The Dangote Refinery located in the Lekki area of Lagos State has made its first export of premium motor spirit (PMS) just three months after it commenced the production of petrol.

In September 2024, the refinery produced its first petrol and began loading to the Nigerian National Petroleum Company (NNPC) on September 15.

However, due to some issues, the facility has not been able to flood the local market with its product, forcing it to look elsewhere.

In a landmark move for regional energy integration, Dangote Refinery has partnered with Neptune Oil to take its petrol to neighbouring Cameroon.

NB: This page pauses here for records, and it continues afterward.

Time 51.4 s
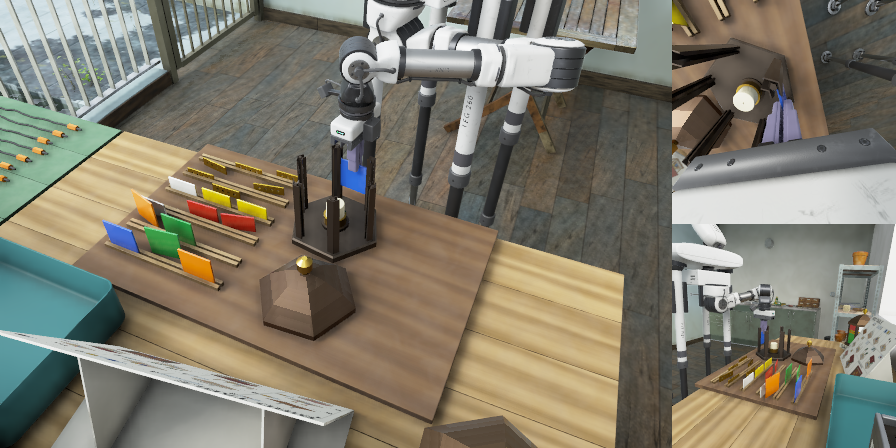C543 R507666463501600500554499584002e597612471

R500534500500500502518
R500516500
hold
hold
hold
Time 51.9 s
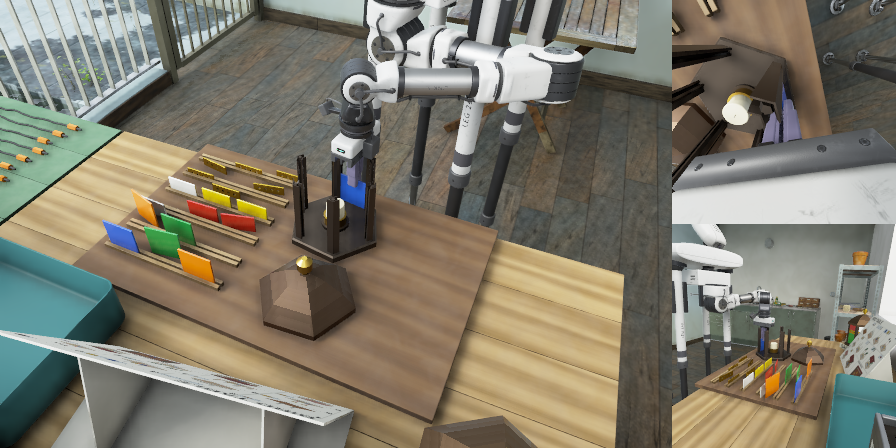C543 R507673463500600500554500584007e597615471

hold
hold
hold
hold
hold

Neptune Oil is a leading energy company in Cameroon which provides reliable and sustainable energy solutions.

Dangote Refinery said this development showcases its ability to meet domestic needs and position itself as a key player in the regional energy market, adding that it represents a significant step forward in accessing high-quality and locally sourced petroleum products for Cameroon.

 “This first export of PMS to Cameroon is a tangible demonstration of our vision for a united and energy-independent Africa.

“With this development, we are laying the foundation for a future where African resources are refined and exchanged within the continent for the benefit of our people,” the owner of Dangote Refinery, Mr Aliko Dangote, said.

His counterpart at Neptune Oil, Mr Antoine Ndzengue, said, “This partnership with Dangote Refinery marks a turning point for Cameroon.

“By becoming the first importer of petroleum products from this world-class refinery, we are bolstering our country’s energy security and supporting local economic development.

“This initial supply, executed without international intermediaries, reflects our commitment to serving our markets independently and efficiently.”